Сентиментальный роман - Вера Панова
Шрифт:
Интервал:
Закладка:
Он прошелся, чтобы унять свое волнение.
— Я на ваших девушек смотрю и думаю: что ж такое значит, что на меня за всю мою молодость не пришлось нисколько чистоты этой и нежности… Ведь чистота — это хорошо, над этим только сволочи смеются, верно?
— Верно.
— Что ж такое, думаю, что, например, Лиза, не спросившись, ко мне подошла, под руку взяла и повела куда хотела, а, например, Зойка маленькая в жизнь не подойдет?.. Да, дорогой товарищ, уже — все, уже никогда не будет мне этой любви воздушной, про которую читаем в хороших книгах.
— Ну почему, — сказал Севастьянов, — может, будет еще.
— Нет! — сказал Кушля. — Чего не будет, того не будет! Это — судьба мимо меня пронесла. Журналистом стану безусловно, будь уверен, а насчет любви — нет! Тут при распределении не учли меня, что ли. И возражать особенно не приходится, поскольку жизнь далеко еще не достигла своей высоты. Поскольку дерьма еще горы кругом невывезенного. Но мы его вывезем, дорогой товарищ, с помощью нашей прессы! Мы нашу жизнь подымем на должную высоту!

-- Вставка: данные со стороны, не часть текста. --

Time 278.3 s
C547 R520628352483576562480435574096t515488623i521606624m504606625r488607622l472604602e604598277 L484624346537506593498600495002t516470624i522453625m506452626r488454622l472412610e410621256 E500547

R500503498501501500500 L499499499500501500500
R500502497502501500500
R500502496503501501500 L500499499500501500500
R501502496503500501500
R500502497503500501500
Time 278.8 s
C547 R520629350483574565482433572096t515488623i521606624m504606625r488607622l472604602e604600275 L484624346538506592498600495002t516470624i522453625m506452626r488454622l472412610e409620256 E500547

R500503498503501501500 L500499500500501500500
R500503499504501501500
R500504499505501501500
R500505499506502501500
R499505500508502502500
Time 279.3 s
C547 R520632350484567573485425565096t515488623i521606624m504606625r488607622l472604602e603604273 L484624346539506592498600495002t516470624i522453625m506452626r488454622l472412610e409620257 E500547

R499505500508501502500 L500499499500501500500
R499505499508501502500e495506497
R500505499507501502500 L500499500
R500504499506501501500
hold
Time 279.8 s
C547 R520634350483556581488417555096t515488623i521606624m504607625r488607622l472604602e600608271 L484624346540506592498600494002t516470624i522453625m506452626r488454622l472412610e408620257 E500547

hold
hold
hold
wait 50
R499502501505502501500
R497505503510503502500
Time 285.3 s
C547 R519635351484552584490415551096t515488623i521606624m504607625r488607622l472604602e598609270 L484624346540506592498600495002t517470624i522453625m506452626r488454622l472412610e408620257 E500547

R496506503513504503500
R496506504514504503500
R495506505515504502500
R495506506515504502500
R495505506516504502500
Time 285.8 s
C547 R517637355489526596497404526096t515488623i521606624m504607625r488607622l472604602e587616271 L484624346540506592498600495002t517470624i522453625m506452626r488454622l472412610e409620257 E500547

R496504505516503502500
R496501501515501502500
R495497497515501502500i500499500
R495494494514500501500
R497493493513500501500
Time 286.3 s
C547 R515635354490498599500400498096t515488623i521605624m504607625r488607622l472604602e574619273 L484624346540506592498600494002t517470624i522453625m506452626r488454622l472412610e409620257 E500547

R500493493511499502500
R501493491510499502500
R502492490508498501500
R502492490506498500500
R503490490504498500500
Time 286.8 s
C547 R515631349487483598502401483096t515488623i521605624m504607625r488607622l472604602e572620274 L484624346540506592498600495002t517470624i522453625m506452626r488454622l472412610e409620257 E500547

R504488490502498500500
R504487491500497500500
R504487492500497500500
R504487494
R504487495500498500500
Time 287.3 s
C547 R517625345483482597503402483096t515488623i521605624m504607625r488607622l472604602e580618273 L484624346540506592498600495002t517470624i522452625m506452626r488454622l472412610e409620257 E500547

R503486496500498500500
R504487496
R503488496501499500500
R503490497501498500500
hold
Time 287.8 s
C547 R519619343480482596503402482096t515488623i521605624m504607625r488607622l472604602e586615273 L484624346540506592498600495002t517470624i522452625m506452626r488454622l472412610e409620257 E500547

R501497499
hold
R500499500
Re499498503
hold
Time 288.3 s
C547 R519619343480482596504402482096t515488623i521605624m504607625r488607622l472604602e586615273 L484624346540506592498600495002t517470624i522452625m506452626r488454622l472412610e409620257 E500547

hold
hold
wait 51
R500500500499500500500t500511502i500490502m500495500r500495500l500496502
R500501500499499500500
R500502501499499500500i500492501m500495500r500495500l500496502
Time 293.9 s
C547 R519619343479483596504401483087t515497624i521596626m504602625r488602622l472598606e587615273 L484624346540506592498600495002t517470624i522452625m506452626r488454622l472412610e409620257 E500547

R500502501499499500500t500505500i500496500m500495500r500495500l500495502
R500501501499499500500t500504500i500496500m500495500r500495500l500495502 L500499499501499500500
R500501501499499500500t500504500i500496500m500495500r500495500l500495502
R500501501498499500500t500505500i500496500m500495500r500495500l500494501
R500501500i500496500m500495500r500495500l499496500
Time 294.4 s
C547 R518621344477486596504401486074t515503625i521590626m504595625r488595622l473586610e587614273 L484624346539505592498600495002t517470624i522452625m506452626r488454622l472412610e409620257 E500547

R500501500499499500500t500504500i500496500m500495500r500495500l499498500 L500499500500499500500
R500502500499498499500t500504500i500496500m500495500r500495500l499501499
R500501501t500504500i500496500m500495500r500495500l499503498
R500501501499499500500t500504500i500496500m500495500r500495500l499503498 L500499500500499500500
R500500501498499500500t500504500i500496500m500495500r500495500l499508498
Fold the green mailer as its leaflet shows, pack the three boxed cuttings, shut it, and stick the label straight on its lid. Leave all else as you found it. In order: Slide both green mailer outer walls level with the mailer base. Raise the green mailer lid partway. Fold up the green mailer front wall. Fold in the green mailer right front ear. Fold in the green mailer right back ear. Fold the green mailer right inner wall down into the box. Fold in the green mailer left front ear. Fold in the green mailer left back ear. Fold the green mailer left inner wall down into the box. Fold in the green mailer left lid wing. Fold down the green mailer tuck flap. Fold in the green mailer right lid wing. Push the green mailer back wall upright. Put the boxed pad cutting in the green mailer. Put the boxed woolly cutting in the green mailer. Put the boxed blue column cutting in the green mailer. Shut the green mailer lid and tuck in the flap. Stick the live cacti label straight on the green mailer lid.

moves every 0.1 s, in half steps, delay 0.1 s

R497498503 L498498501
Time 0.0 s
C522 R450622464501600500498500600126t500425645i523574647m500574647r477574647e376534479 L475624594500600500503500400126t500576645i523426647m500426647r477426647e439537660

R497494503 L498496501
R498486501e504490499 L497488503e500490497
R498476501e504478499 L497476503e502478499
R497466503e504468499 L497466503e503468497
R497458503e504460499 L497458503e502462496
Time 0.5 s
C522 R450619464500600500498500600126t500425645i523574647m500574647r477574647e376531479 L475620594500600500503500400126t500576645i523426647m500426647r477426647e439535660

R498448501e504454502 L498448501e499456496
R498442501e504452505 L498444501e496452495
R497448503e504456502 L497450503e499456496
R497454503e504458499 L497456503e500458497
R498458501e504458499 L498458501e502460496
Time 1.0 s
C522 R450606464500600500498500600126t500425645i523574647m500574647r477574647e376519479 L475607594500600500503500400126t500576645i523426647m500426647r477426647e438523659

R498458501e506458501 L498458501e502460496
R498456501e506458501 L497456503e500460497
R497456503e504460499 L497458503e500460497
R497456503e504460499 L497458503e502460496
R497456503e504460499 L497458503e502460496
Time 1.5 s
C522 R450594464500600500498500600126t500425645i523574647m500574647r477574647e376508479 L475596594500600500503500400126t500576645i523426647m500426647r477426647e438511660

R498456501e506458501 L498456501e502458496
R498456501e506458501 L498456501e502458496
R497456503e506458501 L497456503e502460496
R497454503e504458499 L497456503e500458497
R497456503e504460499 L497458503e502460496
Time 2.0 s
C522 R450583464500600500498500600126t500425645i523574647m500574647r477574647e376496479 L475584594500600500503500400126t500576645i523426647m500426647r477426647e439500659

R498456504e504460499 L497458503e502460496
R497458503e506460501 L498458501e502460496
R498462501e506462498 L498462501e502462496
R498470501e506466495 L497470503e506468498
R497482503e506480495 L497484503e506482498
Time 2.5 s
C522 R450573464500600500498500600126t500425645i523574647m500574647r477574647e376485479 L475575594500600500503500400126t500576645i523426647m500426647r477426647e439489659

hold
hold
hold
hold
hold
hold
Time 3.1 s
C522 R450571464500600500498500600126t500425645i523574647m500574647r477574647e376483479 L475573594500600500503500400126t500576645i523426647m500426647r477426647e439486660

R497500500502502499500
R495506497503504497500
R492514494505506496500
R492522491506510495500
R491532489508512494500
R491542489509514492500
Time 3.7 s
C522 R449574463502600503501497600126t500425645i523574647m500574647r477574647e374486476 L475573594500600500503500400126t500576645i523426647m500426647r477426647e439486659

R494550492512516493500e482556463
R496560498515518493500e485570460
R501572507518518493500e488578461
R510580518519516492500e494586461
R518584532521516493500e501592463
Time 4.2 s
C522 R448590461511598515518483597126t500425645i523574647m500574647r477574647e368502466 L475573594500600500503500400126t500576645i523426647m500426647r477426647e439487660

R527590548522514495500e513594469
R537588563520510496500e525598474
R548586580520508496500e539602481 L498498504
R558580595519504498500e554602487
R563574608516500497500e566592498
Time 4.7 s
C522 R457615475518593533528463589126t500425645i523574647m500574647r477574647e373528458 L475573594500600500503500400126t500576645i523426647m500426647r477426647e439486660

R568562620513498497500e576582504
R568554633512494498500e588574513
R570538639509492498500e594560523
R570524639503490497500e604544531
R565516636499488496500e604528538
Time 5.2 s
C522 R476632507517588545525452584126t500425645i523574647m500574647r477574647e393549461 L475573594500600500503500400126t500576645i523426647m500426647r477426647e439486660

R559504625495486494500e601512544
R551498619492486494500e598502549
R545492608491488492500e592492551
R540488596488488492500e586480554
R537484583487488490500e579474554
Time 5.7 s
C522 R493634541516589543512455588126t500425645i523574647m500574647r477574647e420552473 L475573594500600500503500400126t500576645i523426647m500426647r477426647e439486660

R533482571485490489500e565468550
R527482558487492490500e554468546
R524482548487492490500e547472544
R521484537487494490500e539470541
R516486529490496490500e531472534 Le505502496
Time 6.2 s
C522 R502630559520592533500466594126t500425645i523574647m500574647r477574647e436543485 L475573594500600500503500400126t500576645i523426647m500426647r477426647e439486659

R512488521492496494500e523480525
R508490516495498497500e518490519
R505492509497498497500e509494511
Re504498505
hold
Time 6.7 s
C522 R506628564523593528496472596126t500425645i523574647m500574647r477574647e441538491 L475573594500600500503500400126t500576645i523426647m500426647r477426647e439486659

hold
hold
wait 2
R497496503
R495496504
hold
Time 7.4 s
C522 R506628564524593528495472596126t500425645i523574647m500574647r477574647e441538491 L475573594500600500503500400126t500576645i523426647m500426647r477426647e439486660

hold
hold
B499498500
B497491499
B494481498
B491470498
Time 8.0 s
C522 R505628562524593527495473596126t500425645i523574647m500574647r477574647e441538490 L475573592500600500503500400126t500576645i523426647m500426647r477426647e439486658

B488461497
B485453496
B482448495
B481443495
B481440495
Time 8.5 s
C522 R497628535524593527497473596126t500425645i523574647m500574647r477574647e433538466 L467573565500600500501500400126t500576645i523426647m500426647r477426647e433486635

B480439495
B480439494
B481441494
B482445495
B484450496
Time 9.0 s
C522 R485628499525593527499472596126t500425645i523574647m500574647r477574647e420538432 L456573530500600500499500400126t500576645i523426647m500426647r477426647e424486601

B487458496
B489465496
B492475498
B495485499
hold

— Слушай, — сказал Кушля, — я тебе эту картину описал, как я в Тихорецкой на вокзале, на каменном полу. Открою глаза — надо мной сапоги шагают — туда, сюда! Дверь не закрывалась ни на одну минуту. Холодом меня охлестывало на полу, как ледяной водой, январь это был. Скажи: как я жив остался? Уж не говорю о ранениях. Сколько крови моей утекло в землю. Я умирал несчетно раз. Я все, понимаешь, про это знаю — как умирает человек, что у него делается с руками, с печенкой, селезенкой, сердцем… И все ж таки жив, ты подумай. И теперь…
В глазах у него ярко заблестели слезы.
— Теперь будет сын. Мой сын, понимаешь? Глаза мои, волосики… А может, на Лизу будет похож, тоже ничего, она ведь ничего, верно? Симпатичная, верно? Не в том дело, на кого будет похож, а в том, понимаешь, — ты подумай, какая жизнь у него будет, что я, отец, ему завоевал. Он же родится — где? — в Советской республике, а не в рабстве, как я был рожден. Уж у него — будь покоен! — все будет, чего у нас с тобой не было. Уж он все получит, чего мы, отцы, в нашей молодости и не слыхали, только сейчас и узнаем, как дикари. Ему не придется в сыпняке на вокзале, — да и болезней, думается мне, не будет, когда он подрастет. Уничтожим и болезни, — ничего, я считаю, не будет на его светлом пути, ни сучка, ни задоринки…
29
Окно комнаты, в которой жили Севастьянов и Городницкий, смотрело во двор. С четырех сторон двор был обставлен домами — заключен в кирпичную коробку.
Опять наступила весна. Севастьянов и Городницкий отворили свое окошко и больше не затворяли, и жизнь двора перла к ним в комнату.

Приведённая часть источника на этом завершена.